ECLI:NL:CRVB:2023:1166
Centrale Raad van Beroep
- Hoger beroep
- Rechtspraak.nl
Hoger beroep over de ontvankelijkheid van een AOW-pensioen aanvraag
In deze zaak gaat het om de hoogte van het voorlopig aan appellant toegekende AOW-pensioen. Appellant heeft met ingang van 1 mei 2020 een voorlopig ouderdomspensioen van 12% van het volledige pensioen toegekend gekregen. De Sociale Verzekeringsbank (Svb) heeft appellant niet verzekerd geacht voor bepaalde periodes, wat heeft geleid tot een bezwaar en een daaropvolgend beroep bij de rechtbank.
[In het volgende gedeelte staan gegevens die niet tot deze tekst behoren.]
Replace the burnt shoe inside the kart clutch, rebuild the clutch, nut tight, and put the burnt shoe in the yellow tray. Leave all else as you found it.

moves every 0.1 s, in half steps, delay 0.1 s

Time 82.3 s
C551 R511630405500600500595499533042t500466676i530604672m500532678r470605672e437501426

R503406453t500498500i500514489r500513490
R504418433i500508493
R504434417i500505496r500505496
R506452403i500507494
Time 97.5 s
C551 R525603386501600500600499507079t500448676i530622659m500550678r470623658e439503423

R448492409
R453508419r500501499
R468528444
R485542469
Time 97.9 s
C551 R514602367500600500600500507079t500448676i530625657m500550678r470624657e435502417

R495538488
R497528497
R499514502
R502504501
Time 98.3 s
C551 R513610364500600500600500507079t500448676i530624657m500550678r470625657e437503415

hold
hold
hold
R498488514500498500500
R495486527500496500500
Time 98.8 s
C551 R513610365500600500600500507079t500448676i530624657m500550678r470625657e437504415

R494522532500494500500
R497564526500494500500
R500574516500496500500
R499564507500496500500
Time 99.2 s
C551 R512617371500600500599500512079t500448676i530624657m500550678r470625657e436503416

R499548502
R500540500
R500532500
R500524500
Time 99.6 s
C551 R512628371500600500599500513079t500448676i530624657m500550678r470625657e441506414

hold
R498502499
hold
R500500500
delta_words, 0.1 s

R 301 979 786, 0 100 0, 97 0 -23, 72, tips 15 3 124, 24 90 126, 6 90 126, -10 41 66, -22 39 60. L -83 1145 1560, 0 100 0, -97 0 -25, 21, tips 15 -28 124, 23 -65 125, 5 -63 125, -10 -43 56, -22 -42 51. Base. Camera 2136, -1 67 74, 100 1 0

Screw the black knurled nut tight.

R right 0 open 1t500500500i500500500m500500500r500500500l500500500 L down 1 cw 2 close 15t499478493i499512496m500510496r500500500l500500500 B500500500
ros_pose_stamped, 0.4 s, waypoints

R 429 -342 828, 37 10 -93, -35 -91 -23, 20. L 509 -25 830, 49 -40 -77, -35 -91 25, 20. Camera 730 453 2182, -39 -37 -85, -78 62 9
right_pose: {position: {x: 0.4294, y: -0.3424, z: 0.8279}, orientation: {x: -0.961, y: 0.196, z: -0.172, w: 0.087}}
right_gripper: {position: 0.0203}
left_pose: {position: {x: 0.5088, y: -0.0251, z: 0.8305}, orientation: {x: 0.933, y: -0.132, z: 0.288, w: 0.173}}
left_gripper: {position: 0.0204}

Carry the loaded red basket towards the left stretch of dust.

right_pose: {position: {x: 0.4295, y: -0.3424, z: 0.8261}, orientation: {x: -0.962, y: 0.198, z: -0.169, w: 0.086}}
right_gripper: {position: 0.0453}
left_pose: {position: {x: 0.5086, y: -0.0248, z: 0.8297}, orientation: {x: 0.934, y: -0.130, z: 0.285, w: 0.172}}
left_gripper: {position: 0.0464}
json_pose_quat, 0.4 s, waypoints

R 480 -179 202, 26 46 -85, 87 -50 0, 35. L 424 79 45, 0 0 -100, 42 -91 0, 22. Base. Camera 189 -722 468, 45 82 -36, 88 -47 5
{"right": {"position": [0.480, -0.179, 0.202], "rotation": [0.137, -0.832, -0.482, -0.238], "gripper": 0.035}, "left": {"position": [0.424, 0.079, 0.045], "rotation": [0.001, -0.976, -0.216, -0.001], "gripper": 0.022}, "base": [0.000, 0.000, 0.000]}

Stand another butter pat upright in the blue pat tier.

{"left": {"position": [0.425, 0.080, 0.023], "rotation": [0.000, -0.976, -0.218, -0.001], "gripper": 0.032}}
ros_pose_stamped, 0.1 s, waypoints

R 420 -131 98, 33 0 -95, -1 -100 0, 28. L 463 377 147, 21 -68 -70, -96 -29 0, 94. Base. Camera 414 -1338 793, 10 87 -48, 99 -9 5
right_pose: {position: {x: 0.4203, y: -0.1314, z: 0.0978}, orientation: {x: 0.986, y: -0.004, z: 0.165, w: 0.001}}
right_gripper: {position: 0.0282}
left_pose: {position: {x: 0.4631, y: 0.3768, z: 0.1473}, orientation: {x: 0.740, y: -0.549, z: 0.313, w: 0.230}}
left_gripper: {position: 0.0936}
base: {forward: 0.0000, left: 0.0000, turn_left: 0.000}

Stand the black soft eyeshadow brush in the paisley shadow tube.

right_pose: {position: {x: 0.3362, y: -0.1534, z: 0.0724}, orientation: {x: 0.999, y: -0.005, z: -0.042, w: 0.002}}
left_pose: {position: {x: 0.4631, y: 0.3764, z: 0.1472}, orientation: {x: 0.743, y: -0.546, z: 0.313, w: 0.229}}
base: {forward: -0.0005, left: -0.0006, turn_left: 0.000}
De rechtbank heeft het beroep ongegrond verklaard, waarna appellant hoger beroep heeft ingesteld. Tijdens de behandeling van de zaak is gebleken dat het ouderdomspensioen inmiddels definitief is toegekend, waardoor de Centrale Raad van Beroep zich de vraag stelde of appellant nog procesbelang had bij het hoger beroep. De Raad oordeelt dat appellant geen procesbelang heeft, omdat de definitieve toekenning van het pensioen de kwestie van het voorlopige pensioen irrelevant maakt. Hierdoor verklaart de Raad het hoger beroep niet-ontvankelijk, wat betekent dat er geen inhoudelijke beoordeling van de zaak plaatsvindt. Appellant krijgt geen vergoeding voor proceskosten en het betaalde griffierecht wordt niet teruggegeven.